I'm 21 years old. I believe I have SPD, and I feel like I will never be normal.
Where do I begin? I have always been extremely clumsy. When I was four years old, I was walking to my great aunt’s house. Near her house, there was a ditch. My mother said that I suddenly stopped walking and fell into the ditch. I didn’t try to stop myself by putting my hands out or anything. This point is extremely odd to me because I never liked to get dirty. Why would I not stop myself? I usually have an excellent recollection of my childhood, but the only thing I can recall from this instance is being dirty. Everything else is completely wiped out of my memory. When my mother asked me what happened, I remember saying I forgot how to walk. It was the only explanation I could think of. It took me a long time to find my natural stride again. I remember marching because I couldn’t figure out the rhythm.
There is also an incidence where I tripped over a raised doorway entrance when I was five. I only remember falling I don’t remember hitting the ground or the pain I must have felt afterwords, but I have a huge scar from it. When I was twelve, I was walking down the steps of my house to take the school bus. There are three steps and I clearly remember stepping on each step. It is almost as if someone pressed the rewind button in my head, because when I thought I was getting off the last step I was suddenly on the first step, and I fell down. When I was sixteen, I went on a class trip to Washington D.C. there is a place right in front of the Supreme Court building where the sidewalk is uneven. I stepped right where the two differences collide and I fell.

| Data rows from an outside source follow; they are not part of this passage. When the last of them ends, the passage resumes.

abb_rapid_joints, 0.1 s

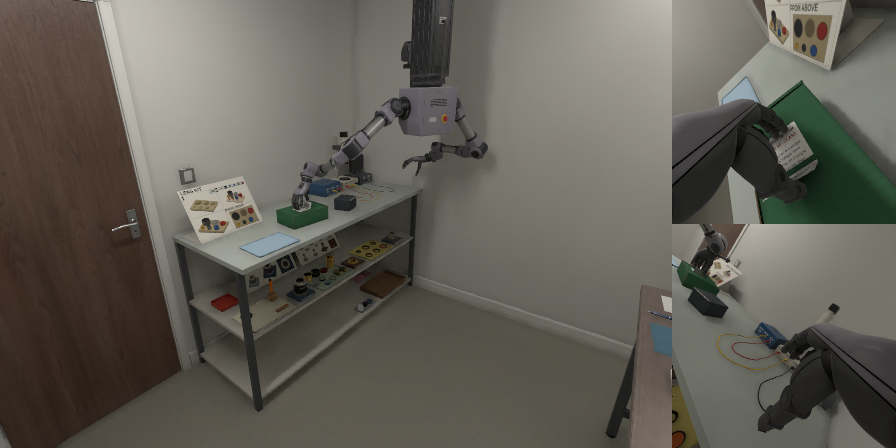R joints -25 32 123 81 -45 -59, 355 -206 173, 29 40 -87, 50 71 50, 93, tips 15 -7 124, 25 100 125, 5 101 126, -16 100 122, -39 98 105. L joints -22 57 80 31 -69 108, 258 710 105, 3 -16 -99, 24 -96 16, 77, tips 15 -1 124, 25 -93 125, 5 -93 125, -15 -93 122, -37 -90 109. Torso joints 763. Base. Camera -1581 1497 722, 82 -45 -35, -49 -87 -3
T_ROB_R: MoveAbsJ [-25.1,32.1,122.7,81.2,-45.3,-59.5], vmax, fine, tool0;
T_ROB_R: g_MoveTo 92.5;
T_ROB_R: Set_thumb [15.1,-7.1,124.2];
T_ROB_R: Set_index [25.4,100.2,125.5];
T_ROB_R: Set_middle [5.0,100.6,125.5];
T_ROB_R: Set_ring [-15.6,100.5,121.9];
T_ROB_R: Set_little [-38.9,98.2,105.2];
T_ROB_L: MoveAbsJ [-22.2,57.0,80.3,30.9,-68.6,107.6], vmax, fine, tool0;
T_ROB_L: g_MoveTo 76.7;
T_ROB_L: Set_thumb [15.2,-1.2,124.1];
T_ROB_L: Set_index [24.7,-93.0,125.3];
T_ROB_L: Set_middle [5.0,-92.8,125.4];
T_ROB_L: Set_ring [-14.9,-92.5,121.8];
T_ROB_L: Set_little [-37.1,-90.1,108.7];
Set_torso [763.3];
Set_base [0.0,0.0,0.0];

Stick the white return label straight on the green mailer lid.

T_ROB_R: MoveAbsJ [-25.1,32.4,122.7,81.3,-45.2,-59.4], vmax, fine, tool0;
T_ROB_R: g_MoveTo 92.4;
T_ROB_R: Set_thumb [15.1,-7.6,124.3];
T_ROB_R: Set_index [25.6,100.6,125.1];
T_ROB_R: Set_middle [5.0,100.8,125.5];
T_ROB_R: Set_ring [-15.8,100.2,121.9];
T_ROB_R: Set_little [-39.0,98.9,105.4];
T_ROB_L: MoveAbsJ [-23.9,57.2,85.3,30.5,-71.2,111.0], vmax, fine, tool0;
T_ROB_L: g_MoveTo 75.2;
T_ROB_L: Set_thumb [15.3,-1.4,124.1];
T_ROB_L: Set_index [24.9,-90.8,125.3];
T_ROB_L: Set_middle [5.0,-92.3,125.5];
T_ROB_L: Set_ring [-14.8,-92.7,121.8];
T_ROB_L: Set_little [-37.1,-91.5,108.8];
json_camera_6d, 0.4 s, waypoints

Textures of fabrics are a huge issue for me as well. Fleece is one of my biggest enemies. Every time I touch this fabric, or anything remotely close to it, I feel like I can’t breathe. It’s like someone locked me in a padded cell, but the walls are covered in fleece, and the room keeps getting smaller. I still have Christmas gifts from friends that I have had for years that I can’t touch. They are still in their bags.
Although I am overweight, food is like a nightmare for me. Certain textures make me gag. Slimy foods make me gag; things like onions and celery also make me gag. I feel that I am becoming pickier with each coming day. I’m starting to think that there will come a day where I will have to get hooked up to
a feeding tube because I won’t be able to eat anything anymore. It’s not that I want to be picky. In fact, I would love to try new things; unfortunately, unless I can read the ingredients in a food or it is something simple that I can tell what’s in it, I won’t eat it. It’s miserable when you fear going over to someone’s house for dinner or the restaurant your friends pick because, to be perfectly honest, you’re so picky you can’t even stand yourself anymore.

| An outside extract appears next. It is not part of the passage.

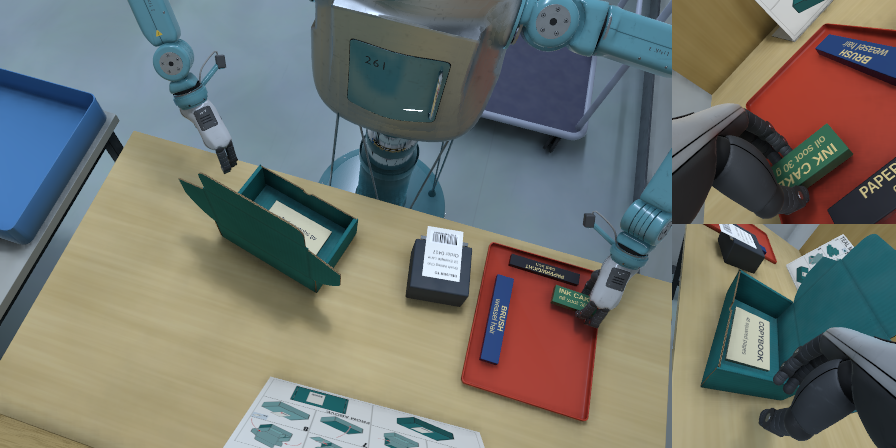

I can’t look people in the eyes. I don’t know why. When I first meet someone, I look them in the eyes, but after that I can’t. Even though I am fond of certain guests that come to my home, I always hide in my room. It’s like I’m trying to stay invisible. Once, I came out of my room, and the door to our house was open. My brother had a gang of friends outside. His friend looking inside saw me coming out the hallway. He went pale and said, “Oh my God! I just saw a ghost come out of the wall!” (I’m really pale.) A family friend said to him that I was my brother’s sister. He said that’s not his sister. I met her. That was a ghost. They had to explain to him that my brother had more than one sister.
In places where there are large groups of people, I start to panic. My heart rate goes up. I get dizzy. My vision blurs, and I feel like I will pass out.
Last, but certainly not least, is the dreaded encounters with fragrance stores. Let me put it this way. I can’t go near them, much less in them. In the mall, I have to go to the other side of the hall. I can’t breathe and my face and eyes feel like they are on fire. My mom tells the story of how I was a well behaved child, but, once we would go near Dillard’s, she says I became “demon possessed”. I would start kicking, screaming, and crying. I have to use unscented products. It was fine when I was younger, but I’m getting older and would like to go into a store and try out a perfume with my mom so we can bond like she did with my other sisters. I just want to feel normal for once. It’s depressing. I feel like an alien. I’ve tried looking up treatments and stuff, but they are all for babies. For example, carry around some aroma therapy stuff. How can I do that when I have sensitivity to the stuff?